I was the man with the gun in his hand, though. No one had forced me to come there. I was there because I had made promises, and when I made a promise, I did my best to keep it. And the person I had made this particular promise to, I dared not fail. Sure, I had made a vow to Garrett, but I had also made a promise to myself, a promise that I was going to ferret out Cushman and bring him in, and see that he was held accountable for all of his crimes.

“Let’s get this over with,” I said.

I got out of the car. Andrea waited behind the wheel, motor running, with the headlights off. I walked to the corner, and spotted one of Cushman’s men. He was looking in the wrong direction. I knocked him out with a lead-loaded sap, and dragged him into the shadows. I took his gun and radio.

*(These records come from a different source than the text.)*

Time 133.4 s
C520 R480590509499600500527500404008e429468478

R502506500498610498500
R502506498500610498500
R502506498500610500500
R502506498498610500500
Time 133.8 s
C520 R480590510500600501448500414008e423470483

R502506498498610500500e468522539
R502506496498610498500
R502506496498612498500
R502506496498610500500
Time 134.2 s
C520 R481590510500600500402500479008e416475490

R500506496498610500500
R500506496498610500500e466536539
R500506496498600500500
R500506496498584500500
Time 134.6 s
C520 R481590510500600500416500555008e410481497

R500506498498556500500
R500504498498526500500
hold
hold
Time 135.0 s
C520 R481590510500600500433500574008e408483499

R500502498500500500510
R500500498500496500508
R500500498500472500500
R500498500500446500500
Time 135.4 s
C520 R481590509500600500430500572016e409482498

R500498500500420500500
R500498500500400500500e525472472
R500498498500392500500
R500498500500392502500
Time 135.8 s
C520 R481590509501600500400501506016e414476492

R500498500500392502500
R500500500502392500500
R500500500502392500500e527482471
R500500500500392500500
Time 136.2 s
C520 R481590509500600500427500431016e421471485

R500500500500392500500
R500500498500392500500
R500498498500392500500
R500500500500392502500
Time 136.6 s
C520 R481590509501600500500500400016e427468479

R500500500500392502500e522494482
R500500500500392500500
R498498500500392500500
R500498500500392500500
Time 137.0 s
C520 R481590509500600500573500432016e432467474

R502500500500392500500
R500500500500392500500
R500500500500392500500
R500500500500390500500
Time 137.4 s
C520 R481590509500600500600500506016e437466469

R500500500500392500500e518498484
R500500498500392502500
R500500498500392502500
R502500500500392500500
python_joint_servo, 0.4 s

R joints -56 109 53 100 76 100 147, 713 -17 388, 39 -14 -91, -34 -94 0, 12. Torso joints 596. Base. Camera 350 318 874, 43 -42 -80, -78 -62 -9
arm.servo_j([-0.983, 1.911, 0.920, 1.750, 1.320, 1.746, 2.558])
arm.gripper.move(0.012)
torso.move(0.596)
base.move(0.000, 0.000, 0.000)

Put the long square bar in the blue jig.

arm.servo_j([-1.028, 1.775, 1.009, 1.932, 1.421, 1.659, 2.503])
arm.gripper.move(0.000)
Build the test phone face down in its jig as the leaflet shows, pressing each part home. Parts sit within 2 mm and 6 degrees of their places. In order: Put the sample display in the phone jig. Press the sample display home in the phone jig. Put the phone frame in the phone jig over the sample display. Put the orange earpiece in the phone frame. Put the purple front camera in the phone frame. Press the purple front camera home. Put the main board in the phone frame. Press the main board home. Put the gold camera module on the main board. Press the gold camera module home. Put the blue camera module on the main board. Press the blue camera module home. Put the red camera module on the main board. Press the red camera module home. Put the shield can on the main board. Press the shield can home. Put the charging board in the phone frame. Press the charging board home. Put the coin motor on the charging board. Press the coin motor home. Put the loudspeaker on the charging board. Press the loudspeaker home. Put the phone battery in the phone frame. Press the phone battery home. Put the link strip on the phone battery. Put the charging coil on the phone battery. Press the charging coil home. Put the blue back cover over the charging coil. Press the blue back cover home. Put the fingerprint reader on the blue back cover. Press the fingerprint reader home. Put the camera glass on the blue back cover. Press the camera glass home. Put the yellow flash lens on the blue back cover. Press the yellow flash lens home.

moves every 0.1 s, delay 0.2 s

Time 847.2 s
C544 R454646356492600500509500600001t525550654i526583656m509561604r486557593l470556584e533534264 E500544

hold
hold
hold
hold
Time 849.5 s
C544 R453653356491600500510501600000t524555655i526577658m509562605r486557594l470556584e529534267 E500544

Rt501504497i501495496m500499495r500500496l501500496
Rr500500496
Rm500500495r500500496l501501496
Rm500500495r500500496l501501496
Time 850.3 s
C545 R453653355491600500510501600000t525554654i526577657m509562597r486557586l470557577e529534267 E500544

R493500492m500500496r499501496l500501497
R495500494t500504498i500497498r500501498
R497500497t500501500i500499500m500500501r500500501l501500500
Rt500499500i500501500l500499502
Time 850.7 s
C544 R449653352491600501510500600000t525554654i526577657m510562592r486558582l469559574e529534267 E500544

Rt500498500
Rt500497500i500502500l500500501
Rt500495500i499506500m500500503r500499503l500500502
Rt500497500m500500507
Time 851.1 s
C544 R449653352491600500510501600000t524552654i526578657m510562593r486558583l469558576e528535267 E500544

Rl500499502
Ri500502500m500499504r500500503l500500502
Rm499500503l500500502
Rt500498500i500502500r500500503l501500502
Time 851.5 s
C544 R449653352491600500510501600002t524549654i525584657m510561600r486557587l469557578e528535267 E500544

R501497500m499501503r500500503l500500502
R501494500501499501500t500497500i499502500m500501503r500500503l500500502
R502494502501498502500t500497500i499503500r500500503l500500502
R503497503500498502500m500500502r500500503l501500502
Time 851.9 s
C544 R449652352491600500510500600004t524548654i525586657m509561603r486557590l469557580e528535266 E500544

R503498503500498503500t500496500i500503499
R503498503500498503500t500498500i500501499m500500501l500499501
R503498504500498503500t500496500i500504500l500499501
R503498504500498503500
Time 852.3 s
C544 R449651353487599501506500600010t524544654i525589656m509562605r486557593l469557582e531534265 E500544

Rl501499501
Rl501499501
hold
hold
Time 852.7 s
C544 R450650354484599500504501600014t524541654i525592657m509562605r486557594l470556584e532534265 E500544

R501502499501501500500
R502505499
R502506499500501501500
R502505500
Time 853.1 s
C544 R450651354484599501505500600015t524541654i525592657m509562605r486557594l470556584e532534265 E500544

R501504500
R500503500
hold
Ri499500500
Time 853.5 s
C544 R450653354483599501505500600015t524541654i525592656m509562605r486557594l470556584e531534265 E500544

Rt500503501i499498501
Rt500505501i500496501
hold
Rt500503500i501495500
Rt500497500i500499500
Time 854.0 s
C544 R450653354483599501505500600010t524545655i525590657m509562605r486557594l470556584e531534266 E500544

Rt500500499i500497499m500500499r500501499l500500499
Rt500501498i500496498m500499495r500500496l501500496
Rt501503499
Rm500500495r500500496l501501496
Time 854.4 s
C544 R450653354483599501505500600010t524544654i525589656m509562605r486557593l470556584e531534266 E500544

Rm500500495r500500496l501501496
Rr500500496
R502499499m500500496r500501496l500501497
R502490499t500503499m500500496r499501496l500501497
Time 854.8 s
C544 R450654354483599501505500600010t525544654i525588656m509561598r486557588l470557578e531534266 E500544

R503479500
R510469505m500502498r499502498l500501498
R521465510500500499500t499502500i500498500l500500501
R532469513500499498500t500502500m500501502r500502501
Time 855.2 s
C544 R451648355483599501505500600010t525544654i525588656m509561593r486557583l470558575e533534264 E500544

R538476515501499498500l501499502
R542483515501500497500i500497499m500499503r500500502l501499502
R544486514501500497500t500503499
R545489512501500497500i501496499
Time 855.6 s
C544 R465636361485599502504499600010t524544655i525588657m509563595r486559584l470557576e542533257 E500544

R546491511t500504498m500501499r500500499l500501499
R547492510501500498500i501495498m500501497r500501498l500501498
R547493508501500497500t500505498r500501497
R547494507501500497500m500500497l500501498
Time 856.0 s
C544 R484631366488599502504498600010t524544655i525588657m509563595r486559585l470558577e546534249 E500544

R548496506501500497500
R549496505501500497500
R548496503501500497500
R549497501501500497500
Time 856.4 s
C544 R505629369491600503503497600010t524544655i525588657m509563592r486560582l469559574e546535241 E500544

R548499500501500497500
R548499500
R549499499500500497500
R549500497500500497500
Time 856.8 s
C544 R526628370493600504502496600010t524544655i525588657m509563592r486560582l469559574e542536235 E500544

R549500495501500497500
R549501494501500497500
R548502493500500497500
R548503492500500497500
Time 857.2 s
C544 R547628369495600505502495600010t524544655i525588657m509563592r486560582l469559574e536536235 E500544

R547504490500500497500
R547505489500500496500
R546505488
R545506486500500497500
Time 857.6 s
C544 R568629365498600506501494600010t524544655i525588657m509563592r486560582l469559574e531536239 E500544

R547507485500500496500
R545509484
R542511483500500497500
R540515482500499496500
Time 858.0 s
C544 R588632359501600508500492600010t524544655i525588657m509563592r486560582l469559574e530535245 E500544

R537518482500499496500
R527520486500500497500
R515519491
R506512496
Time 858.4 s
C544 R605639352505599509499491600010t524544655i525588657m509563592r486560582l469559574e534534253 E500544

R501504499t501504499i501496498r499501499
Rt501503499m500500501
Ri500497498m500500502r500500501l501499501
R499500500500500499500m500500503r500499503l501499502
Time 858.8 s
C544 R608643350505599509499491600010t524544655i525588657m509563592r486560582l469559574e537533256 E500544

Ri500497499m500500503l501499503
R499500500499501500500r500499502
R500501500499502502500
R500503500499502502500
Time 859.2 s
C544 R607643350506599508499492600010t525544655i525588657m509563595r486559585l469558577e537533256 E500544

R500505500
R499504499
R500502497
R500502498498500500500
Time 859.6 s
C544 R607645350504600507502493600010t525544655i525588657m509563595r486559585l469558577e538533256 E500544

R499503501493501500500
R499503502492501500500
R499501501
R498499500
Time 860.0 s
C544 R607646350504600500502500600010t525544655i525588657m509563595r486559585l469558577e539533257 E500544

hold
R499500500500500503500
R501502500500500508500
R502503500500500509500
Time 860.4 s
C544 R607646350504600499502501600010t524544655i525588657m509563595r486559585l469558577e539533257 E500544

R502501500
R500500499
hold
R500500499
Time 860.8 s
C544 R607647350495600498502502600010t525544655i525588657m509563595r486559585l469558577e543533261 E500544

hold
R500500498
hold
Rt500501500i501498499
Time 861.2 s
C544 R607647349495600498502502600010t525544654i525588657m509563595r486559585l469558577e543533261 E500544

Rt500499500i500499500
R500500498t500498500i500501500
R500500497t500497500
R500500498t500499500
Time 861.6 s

The radio meant he had a friend somewhere nearby. I searched in his pockets and found some keys. At the gate, the third key let me in. I closed the gate quietly, but left it unlocked behind me. I silently crossed the yard toward a lighted pool; no one was about.

There were few lights on in the house, but the front door opened when I turned the knob. The other man was in the kitchen, making himself a sandwich, when I walked in. He looked up just as I chopped him in the neck. Then I wrapped him up in a half Nelson and put him in a sleeper hold, one arm bent around the neck, the other bracing behind. A couple of half-second squeezes to cut off blood flow to the brain, and he sagged in my arms. I left him there, napping on the marble tile. His sandwich would have to wait.